И тут Кассандра сделала нечто абсолютно невероятное. Она без колебаний голыми руками заламывала ему пальцы и без всяких раздумий выдавливала глаз. Но с гениталиями явно не хотела контактировать напрямую. Она огляделась; на мгновение её взгляд скользнул по шкафу, и я прижался к дальней стенке, надеясь, что она меня не увидит. Сердце колотилось в груди.
Наконец она нашла то, что искала: на полу лежал гаечный ключ. Она подняла его, занесла над головой и посмотрела в единственный уцелевший глаз Пиковера – второй закрылся, как только она убрала палец, и, насколько я мог судить, больше не открывался.
– Говори, если не хочешь получить железные опилки вместо шаров.

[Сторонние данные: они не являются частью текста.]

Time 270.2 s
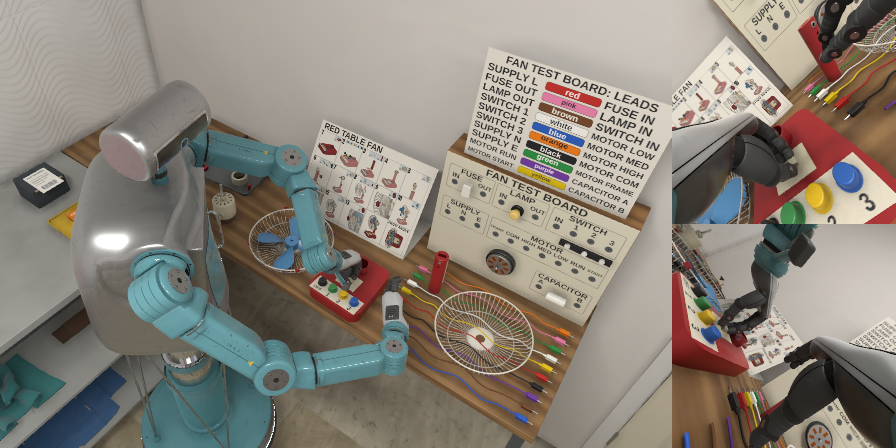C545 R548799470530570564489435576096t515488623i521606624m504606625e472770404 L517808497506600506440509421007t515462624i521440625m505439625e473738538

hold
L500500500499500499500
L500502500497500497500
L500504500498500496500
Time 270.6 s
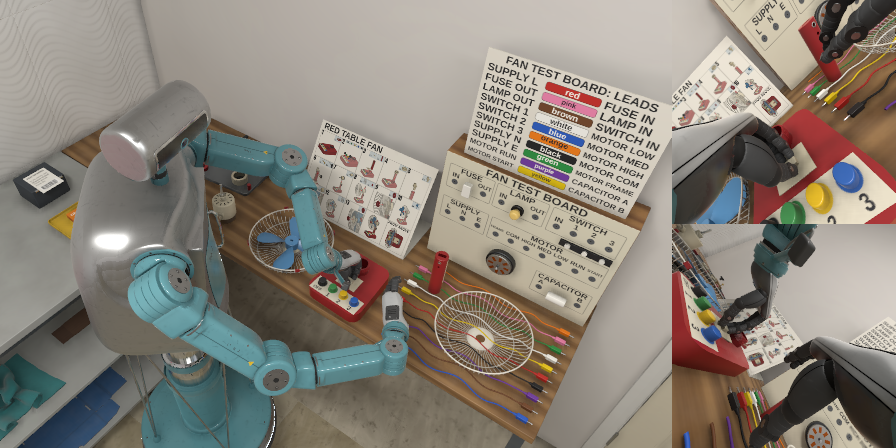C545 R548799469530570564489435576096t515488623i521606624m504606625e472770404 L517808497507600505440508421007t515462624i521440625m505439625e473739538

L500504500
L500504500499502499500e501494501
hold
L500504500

Он закрыл второй глаз, жмурясь.
– Считаю до трёх, – сказала она. – Раз.
– Я не могу, – прошептал он. – Ты испортишь окаменелости, продашь их…
– Два.
– Пожалуйста! Они принадлежат науке! Всему человечеству!
– Три!
Она опустила руку, дугой рассекая воздух, и серебристый ключ врезался в искусственную мошонку Пиковера. Тот заорал пуще прежнего – настолько громко, что даже в шкафу у меня заложило уши.
Кассандра вновь вскинула руку, но дождалась, пока крик перейдёт в поскуливание.
– Последний шанс, – сказала она. – Считаю до трёх.
Он трясся всем телом. Меня затошнило.
– Раз.
Он отвернулся, будто надеялся избежать пытки.
– Два.
Из искусственного горла вырвался всхлип.
– Три!
Я тоже отвернулся, не в силах смотреть, как…
– Хорошо!
Это был голос Пиковера, механический и пронзительный.
– Ладно! – крикнул он снова. Я вновь обернулся, и передо мной открылось всё то же зрелище: женщина, подобие человека, занёсшая над головой гаечный ключ, и испуганный андроид-мужчина, привязанный к столу. – Ладно, – повторил он ещё раз, но тише. – Я расскажу всё, что ты хочешь.